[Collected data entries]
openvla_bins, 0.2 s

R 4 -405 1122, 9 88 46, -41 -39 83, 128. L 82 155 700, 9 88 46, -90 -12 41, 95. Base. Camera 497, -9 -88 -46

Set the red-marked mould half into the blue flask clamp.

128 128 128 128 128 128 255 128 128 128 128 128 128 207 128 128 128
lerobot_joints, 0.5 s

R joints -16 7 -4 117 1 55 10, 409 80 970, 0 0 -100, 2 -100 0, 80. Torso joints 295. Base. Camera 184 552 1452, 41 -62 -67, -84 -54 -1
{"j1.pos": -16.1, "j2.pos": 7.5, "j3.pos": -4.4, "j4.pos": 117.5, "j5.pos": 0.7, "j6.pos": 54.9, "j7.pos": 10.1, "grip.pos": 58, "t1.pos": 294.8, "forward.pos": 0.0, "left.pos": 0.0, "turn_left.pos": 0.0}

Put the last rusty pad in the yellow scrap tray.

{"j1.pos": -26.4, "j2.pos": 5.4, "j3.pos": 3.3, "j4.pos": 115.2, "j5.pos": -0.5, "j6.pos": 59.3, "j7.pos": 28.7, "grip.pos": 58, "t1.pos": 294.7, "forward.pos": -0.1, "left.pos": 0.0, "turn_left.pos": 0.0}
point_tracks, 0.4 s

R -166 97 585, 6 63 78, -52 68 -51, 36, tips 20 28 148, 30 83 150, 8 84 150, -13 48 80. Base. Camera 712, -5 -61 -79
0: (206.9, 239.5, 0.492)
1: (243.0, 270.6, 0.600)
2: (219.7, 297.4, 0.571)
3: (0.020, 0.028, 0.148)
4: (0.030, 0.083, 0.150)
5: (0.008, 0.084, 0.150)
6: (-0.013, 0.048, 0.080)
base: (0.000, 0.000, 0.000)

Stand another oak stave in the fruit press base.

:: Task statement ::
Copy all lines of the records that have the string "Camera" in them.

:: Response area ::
R 4 -405 1122, 9 88 46, -41 -39 83, 128. L 82 155 700, 9 88 46, -90 -12 41, 95. Base. Camera 497, -9 -88 -46
R joints -16 7 -4 117 1 55 10, 409 80 970, 0 0 -100, 2 -100 0, 80. Torso joints 295. Base. Camera 184 552 1452, 41 -62 -67, -84 -54 -1
R -166 97 585, 6 63 78, -52 68 -51, 36, tips 20 28 148, 30 83 150, 8 84 150, -13 48 80. Base. Camera 712, -5 -61 -79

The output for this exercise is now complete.